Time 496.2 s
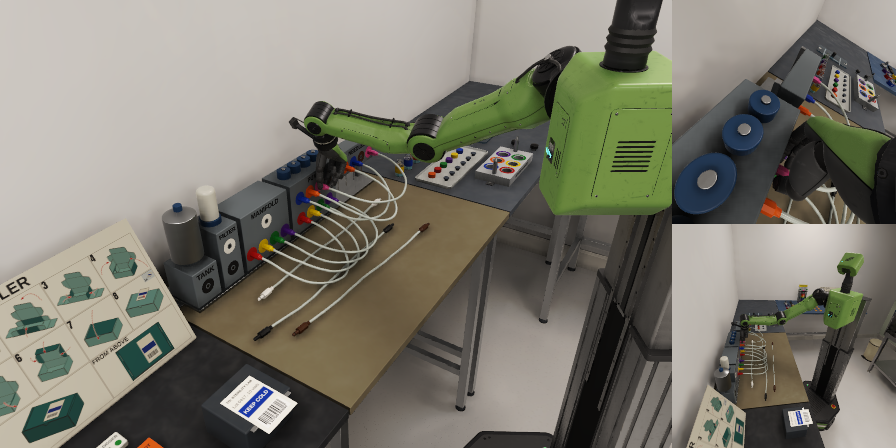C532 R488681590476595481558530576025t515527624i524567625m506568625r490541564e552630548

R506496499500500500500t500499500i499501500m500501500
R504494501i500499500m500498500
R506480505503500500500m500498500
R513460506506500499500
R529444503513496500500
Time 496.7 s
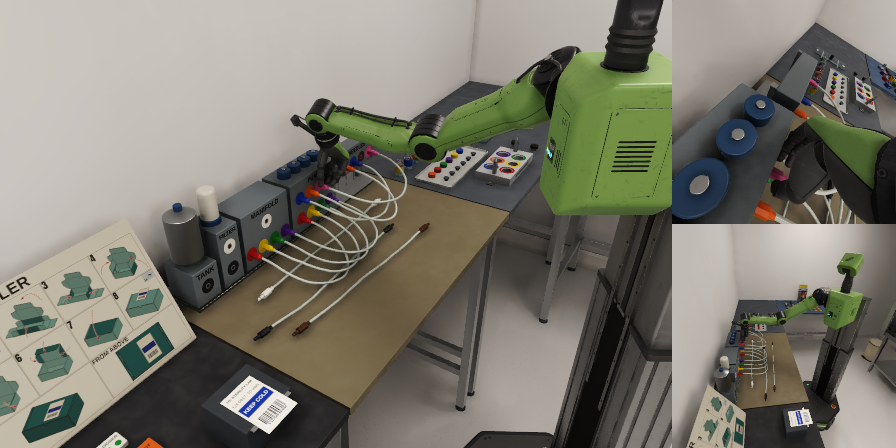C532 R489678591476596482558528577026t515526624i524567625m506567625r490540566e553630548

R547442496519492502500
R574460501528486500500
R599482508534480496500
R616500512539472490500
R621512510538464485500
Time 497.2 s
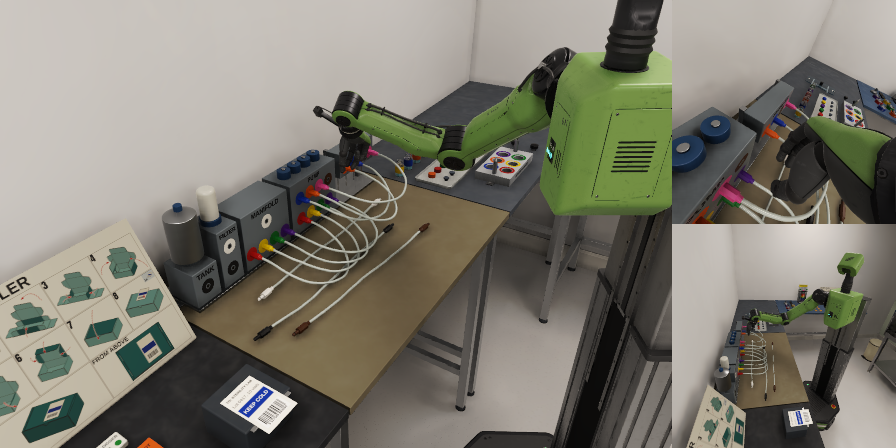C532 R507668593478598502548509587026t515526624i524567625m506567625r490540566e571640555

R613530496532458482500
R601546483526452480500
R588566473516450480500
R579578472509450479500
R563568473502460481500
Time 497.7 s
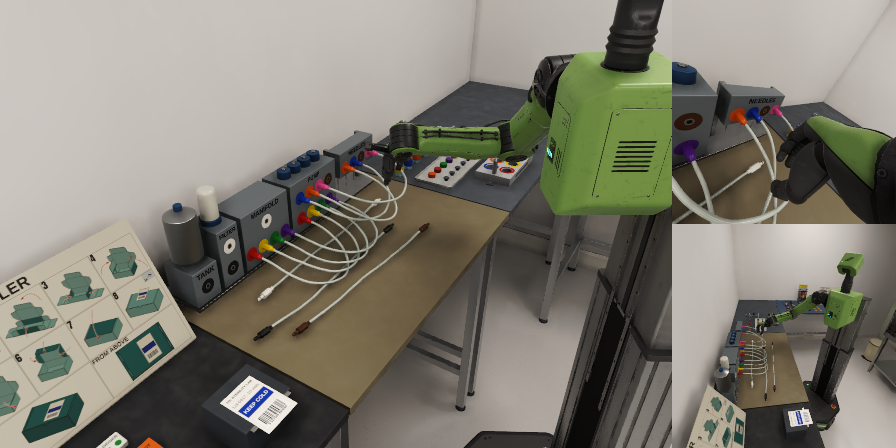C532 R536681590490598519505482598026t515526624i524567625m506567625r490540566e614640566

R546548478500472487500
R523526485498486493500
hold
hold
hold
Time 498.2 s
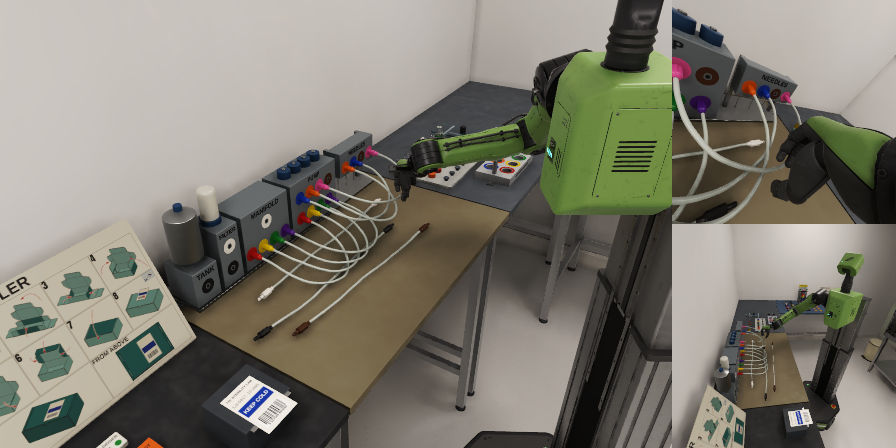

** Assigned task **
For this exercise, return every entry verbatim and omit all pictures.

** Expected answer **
Time 496.2 s
C532 R488681590476595481558530576025t515527624i524567625m506568625r490541564e552630548

R506496499500500500500t500499500i499501500m500501500
R504494501i500499500m500498500
R506480505503500500500m500498500
R513460506506500499500
R529444503513496500500
Time 496.7 s
C532 R489678591476596482558528577026t515526624i524567625m506567625r490540566e553630548

R547442496519492502500
R574460501528486500500
R599482508534480496500
R616500512539472490500
R621512510538464485500
Time 497.2 s
C532 R507668593478598502548509587026t515526624i524567625m506567625r490540566e571640555

R613530496532458482500
R601546483526452480500
R588566473516450480500
R579578472509450479500
R563568473502460481500
Time 497.7 s
C532 R536681590490598519505482598026t515526624i524567625m506567625r490540566e614640566

R546548478500472487500
R523526485498486493500
hold
hold
hold
Time 498.2 s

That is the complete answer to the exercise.